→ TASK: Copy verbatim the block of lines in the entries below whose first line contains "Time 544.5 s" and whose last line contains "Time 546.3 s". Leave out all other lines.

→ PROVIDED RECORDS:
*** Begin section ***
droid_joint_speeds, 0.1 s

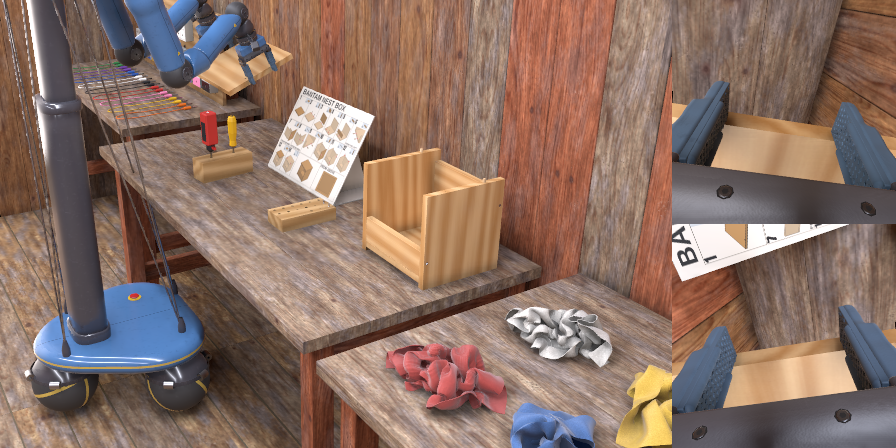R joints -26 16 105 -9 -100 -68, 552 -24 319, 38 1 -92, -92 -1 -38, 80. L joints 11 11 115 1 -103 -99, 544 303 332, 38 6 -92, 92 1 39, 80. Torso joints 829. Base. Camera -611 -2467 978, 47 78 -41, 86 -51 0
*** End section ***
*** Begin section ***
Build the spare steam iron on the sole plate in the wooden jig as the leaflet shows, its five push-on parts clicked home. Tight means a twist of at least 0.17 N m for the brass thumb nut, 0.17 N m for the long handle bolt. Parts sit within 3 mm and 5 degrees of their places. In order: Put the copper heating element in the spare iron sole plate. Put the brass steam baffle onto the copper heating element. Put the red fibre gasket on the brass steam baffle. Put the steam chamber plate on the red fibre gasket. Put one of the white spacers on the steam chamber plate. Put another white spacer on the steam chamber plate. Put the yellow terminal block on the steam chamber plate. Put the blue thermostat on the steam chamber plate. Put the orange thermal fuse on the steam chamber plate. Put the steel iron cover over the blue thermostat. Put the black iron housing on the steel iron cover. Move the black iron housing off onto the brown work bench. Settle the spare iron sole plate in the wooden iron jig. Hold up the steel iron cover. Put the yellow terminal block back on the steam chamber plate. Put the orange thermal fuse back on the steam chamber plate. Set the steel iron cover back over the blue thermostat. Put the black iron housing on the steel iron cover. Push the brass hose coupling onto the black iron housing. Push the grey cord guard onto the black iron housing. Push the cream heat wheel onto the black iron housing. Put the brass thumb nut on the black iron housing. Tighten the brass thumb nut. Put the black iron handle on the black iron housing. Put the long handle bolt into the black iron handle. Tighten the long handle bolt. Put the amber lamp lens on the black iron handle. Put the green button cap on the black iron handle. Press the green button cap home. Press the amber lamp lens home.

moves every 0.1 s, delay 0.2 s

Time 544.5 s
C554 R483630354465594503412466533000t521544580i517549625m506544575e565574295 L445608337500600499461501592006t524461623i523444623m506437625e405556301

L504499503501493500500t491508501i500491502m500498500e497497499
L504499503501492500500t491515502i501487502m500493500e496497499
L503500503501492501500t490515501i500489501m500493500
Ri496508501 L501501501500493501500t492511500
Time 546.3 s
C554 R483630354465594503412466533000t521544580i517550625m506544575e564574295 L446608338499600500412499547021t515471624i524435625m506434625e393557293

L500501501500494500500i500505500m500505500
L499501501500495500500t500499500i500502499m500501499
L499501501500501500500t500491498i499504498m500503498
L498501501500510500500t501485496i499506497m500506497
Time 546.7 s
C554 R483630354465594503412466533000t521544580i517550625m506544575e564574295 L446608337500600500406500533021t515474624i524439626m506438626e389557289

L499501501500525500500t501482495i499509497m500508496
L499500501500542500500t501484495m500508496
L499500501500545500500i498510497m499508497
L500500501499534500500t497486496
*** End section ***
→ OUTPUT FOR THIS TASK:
Time 544.5 s
C554 R483630354465594503412466533000t521544580i517549625m506544575e565574295 L445608337500600499461501592006t524461623i523444623m506437625e405556301

L504499503501493500500t491508501i500491502m500498500e497497499
L504499503501492500500t491515502i501487502m500493500e496497499
L503500503501492501500t490515501i500489501m500493500
Ri496508501 L501501501500493501500t492511500
Time 546.3 s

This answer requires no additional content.